Some captives were recovered. Others were found, murdered. Fortunately, Pallastown was still largely a man's city. But pursuit and revenge still went on...
Post One was intact. Art Kuzak had surrounded it with a cordon of tough and angry asteroid-hoppers. It was the same with the other posts, except Five and Nine, which were wiped out.
"Back at last, eh, Nelsen?" Art roared angrily, as soon as Frank had entered his office.
"A fact we should accept, not discuss," Nelsen responded dryly. "You know the things we need."
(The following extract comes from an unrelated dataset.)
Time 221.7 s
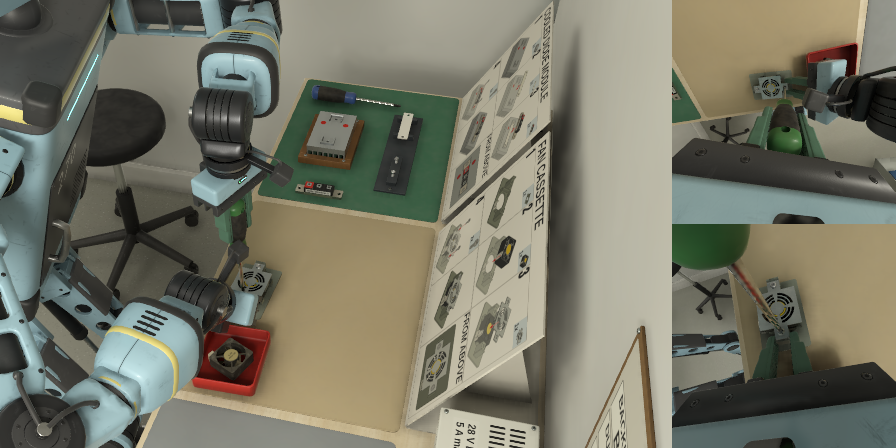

"Um-hmm--Nelsen. To rescue and restore Pallastown--when it's pure nonsense, only inviting another assault! When we know that dispersal is the only answer. The way things are, everywhere, the whole damned human race needs to be dispersed--if some of it is to survive!"
It made another picture--Art Kuzak, the old friend, gone somewhat too big for his oversized britches, perhaps... No doubt Art had had to put aside some grandiose visions, considering the turn that events had taken: Whole asteroids moved across the distance, and put into orbit around the Earth, so that their mineral wealth could be extracted more conveniently. Space resorts established for tourists; new sports made possible by zero-gravity, invented and advertised. Art Kuzak had the gift of both big dreaming and of practice. He'd talked of such things, before.